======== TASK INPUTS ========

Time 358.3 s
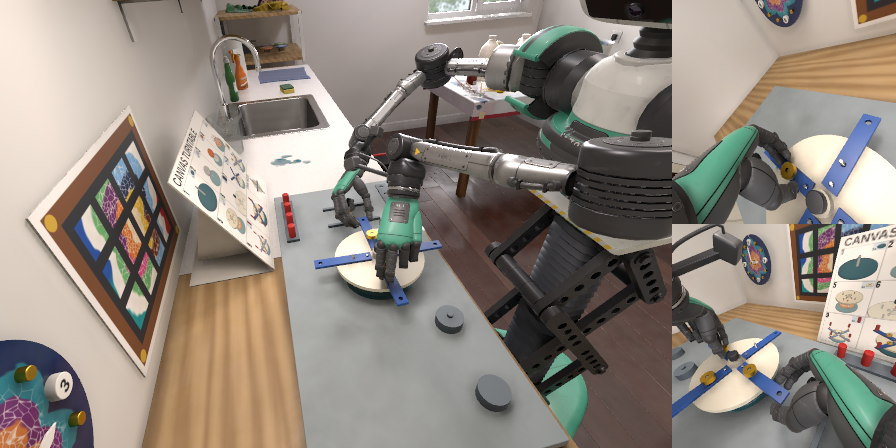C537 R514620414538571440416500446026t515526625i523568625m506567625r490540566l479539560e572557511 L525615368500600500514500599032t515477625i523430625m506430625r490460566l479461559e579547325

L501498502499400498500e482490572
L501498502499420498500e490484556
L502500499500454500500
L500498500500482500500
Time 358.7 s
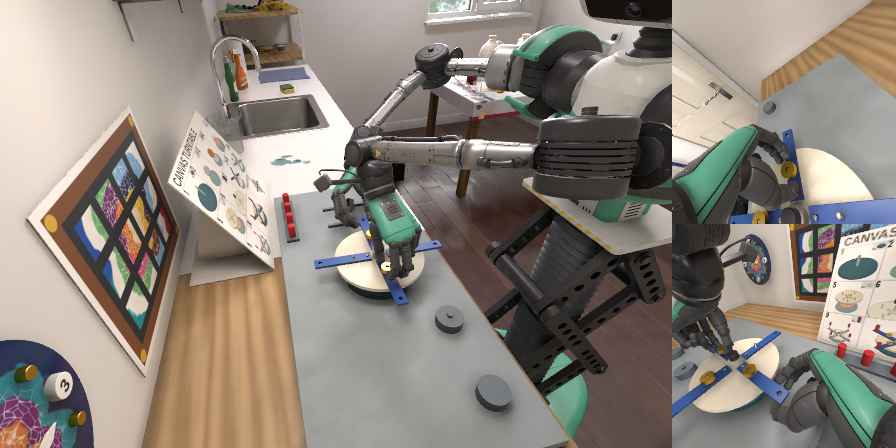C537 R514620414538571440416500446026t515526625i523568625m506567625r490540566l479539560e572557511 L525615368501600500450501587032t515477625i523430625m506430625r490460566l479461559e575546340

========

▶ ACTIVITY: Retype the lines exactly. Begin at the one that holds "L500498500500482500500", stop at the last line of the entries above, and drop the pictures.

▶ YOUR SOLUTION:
L500498500500482500500
Time 358.7 s
C537 R514620414538571440416500446026t515526625i523568625m506567625r490540566l479539560e572557511 L525615368501600500450501587032t515477625i523430625m506430625r490460566l479461559e575546340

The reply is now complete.